I have already told how Enver had taken Napoleon as his model, and in this Dardanelles expedition he now apparently saw a Napoleonic opportunity. As we were pacing the deck he stopped a moment, looked at me earnestly, and said:

“I shall go down in history as the man who demonstrated the vulnerability of England and her fleet. I shall show that her navy is not invincible. I was in England a few years before the war and discussed England’s position with many of her leading men, such as Asquith, Churchill, Haldane. I told them that their course was wrong. Winston Churchill declared that England could defend herself with her navy alone, and that she needed no large army. I told Churchill that no great empire could last that did not have both an army and a navy. I found that Churchill’s opinion was the one that prevailed everywhere in England. There was only one man I met who agreed with me, that was Lord Roberts. Well, Churchill has now sent his fleet down here—perhaps to show me that his navy can do all that he said it could do. Now we’ll see.”

Enver seemed to regard his naval expedition as a personal challenge from Mr. Churchill to himself—almost like a continuation of their argument in London.

“You, too, should have a large army,” said Enver, referring to the United States.

“I do not believe,” he went on, “that England is trying to force the Dardanelles because Russia has asked her to. When I was in England I discussed with Churchill the possibility of a general war. He asked me what Turkey would do in such a case, and said that, if we took Germany’s side, the British fleet would force the Dardanelles and capture Constantinople. Churchill is not trying to help Russia—he is carrying out the threat made to me at that time.”

Enver spoke with the utmost determination and conviction; he said that nearly all the damage inflicted on the outside forts had been repaired, and that the Turks had methods of defense the existence of which the enemy little suspected. He showed great bitterness against the English; he accused them of attempting to bribe Turkish officials and even said that they had instigated attempts upon his own life. On the other hand, he displayed no particular friendliness toward the Germans. Wangenheim’s overbearing manners had caused him much irritation, and the Turks, he said, got on none too well with the German officers.

“The Turks and Germans,” he added, “care nothing for each other. We are with them because it is our interest to be with them; they are with us because that is their interest. Germany will back Turkey just so long as that helps Germany; Turkey will back Germany just so long as that helps Turkey.”

Enver seemed much impressed at the close of our interview with the intimate personal relations which we had established with each other. He apparently believed that he, the great Enver, the Napoleon of the Turkish Revolution, had unbended in discussing his nation’s affairs with a mere ambassador.

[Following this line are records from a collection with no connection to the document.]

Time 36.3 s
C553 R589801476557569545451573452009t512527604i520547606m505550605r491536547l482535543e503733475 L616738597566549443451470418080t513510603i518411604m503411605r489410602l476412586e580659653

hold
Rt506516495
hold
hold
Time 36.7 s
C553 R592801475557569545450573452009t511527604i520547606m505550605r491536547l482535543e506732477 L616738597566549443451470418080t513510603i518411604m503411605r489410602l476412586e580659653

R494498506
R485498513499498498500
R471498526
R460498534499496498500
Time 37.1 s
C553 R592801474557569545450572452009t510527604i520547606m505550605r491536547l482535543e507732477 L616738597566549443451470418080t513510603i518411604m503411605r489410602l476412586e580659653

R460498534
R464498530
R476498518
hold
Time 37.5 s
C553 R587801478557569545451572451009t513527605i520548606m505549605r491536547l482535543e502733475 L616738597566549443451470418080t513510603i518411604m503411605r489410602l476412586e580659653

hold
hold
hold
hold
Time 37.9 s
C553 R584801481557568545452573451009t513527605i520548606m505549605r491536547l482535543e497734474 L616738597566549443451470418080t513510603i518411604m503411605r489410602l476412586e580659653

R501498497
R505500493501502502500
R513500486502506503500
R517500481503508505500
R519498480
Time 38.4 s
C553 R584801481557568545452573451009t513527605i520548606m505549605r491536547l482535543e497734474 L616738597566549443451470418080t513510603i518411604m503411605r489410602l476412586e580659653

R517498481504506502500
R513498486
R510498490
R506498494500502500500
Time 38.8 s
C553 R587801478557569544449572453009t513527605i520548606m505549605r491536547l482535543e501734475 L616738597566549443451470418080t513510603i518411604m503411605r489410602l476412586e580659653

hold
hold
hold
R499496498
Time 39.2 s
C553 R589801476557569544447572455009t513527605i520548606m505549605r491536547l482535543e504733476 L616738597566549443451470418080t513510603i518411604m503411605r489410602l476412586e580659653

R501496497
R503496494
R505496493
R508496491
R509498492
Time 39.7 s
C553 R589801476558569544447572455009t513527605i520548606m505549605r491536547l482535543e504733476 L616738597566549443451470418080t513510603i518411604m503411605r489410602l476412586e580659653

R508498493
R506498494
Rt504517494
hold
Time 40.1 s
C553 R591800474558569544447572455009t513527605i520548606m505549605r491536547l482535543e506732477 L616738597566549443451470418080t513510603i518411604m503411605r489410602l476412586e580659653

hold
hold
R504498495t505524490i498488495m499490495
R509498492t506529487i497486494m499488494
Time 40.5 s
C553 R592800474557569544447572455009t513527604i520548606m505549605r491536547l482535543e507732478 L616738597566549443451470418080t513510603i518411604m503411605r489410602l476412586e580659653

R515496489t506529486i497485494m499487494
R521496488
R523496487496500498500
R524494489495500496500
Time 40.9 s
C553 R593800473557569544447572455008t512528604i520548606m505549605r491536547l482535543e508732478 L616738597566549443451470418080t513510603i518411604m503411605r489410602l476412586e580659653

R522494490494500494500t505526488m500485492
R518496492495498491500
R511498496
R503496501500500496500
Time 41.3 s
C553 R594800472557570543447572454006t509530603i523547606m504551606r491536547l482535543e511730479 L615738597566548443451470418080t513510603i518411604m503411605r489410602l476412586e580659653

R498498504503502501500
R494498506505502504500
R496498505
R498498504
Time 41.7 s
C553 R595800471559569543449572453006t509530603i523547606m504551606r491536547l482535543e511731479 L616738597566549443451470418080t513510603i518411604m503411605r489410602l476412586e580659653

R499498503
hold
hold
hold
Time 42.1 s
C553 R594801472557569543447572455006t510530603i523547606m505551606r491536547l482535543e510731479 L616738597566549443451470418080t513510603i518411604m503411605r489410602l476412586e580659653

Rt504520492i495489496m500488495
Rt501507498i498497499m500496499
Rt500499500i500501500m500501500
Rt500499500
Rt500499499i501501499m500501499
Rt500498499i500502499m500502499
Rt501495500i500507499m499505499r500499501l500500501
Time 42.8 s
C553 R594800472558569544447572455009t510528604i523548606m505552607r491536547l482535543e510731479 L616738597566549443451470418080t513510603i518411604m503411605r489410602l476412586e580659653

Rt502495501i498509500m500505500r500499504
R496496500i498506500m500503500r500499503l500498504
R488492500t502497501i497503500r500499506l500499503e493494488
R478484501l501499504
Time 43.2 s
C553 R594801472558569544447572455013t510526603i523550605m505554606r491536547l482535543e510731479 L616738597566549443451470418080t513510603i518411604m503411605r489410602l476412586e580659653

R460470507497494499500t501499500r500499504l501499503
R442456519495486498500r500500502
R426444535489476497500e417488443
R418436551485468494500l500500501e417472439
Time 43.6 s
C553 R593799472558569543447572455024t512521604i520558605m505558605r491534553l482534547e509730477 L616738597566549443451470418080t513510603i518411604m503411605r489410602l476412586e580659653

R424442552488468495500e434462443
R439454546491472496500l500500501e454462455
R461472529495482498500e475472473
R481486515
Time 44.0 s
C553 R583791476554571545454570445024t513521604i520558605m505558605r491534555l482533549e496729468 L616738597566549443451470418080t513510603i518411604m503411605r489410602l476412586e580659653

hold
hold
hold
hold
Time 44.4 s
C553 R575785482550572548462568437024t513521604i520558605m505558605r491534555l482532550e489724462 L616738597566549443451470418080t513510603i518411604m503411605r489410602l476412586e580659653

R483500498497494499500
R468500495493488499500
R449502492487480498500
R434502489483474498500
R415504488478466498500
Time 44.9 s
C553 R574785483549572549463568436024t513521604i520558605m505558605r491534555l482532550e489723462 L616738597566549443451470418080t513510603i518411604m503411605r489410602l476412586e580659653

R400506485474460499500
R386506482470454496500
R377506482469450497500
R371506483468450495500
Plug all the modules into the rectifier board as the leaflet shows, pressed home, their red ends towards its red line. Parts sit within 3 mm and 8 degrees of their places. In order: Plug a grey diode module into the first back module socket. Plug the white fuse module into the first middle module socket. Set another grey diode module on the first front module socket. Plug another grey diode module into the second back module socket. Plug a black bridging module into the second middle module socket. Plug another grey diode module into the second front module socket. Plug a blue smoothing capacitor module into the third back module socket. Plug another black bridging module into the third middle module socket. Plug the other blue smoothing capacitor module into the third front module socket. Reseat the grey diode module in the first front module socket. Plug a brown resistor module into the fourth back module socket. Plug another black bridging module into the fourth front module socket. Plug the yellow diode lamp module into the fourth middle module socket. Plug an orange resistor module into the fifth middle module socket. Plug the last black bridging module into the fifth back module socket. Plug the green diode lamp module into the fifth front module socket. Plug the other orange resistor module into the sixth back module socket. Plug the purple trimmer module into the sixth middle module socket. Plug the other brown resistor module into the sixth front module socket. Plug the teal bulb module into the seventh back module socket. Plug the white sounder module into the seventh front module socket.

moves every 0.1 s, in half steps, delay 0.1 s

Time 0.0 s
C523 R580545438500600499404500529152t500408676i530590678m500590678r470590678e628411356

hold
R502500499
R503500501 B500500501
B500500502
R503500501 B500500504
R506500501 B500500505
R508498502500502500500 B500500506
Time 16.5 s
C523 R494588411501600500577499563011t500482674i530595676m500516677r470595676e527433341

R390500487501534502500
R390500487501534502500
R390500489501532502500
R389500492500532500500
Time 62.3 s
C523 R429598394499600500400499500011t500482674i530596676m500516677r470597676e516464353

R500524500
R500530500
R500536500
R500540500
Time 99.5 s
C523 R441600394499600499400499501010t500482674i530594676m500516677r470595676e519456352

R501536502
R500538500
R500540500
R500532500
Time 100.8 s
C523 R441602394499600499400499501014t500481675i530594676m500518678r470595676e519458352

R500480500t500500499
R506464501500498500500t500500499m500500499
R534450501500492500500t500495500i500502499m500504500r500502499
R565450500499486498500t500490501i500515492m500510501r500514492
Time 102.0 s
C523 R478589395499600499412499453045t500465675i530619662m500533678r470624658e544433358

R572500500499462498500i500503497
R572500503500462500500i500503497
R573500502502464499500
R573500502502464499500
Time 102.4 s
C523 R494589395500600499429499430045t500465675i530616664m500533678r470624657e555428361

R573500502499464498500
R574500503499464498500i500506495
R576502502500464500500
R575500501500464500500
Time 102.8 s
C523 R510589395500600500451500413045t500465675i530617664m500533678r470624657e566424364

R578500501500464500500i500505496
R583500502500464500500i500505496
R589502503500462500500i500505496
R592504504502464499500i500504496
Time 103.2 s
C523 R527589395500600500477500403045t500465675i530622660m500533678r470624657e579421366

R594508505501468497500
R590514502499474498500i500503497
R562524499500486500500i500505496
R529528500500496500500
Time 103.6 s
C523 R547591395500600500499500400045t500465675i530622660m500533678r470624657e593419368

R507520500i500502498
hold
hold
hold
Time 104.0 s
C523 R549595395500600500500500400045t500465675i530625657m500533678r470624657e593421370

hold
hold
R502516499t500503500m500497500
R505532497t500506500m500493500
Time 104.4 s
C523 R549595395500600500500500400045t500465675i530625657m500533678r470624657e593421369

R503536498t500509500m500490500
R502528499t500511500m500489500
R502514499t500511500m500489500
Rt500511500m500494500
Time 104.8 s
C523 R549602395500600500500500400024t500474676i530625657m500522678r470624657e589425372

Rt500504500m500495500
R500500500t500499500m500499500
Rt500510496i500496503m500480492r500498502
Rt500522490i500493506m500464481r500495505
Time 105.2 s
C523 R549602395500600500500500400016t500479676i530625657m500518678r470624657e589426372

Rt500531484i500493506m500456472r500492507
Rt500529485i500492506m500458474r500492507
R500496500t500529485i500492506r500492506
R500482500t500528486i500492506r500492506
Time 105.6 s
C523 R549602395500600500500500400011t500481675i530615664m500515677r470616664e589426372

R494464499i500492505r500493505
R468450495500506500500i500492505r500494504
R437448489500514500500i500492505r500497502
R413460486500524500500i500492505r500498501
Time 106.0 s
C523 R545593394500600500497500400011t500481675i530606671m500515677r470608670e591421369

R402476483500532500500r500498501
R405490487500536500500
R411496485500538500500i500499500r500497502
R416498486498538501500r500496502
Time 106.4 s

“You know,” he said, “that there is no one in Germany with whom the Emperor talks as intimately as I have talked with you to-day.”

We reached Panderma about two o’clock. Here Enver and his auto were put ashore and our party started again, our boat arriving at Gallipoli late in the afternoon. We anchored in the harbour and spent the night on board. All the evening we could hear the guns bombarding the fortifications, but these reminders of war and death did not affect the spirits of my Turkish hosts. The occasion was for them a great lark; they had spent several months in hard, exacting work, and now they behaved like boys suddenly let out for a vacation. They cracked jokes, told stories, sang the queerest kinds of songs, and played childish pranks upon one another. The venerable Fuad, despite his nearly ninety years, developed great qualities as an entertainer, and the fact that his associates made him the butt of most of their horse-play apparently only added to his enjoyment of the occasion. The amusement reached its height when one of his friends surreptitiously poured him a glass of eau-de-cologne. The old gentleman looked at the new drink a moment and then diluted it with water. I was told that the proper way of testing raki, the popular Turkish tipple, is by mixing it with water; if it turns white under this treatment, it is the real thing and may be safely drunk. Apparently water has the same effect upon eau-de-cologne, for the contents of Fuad’s glass, after this test, turned white. The old gentleman, therefore, poured the whole thing down his throat without a grimace—much to the hilarious entertainment of his tormentors.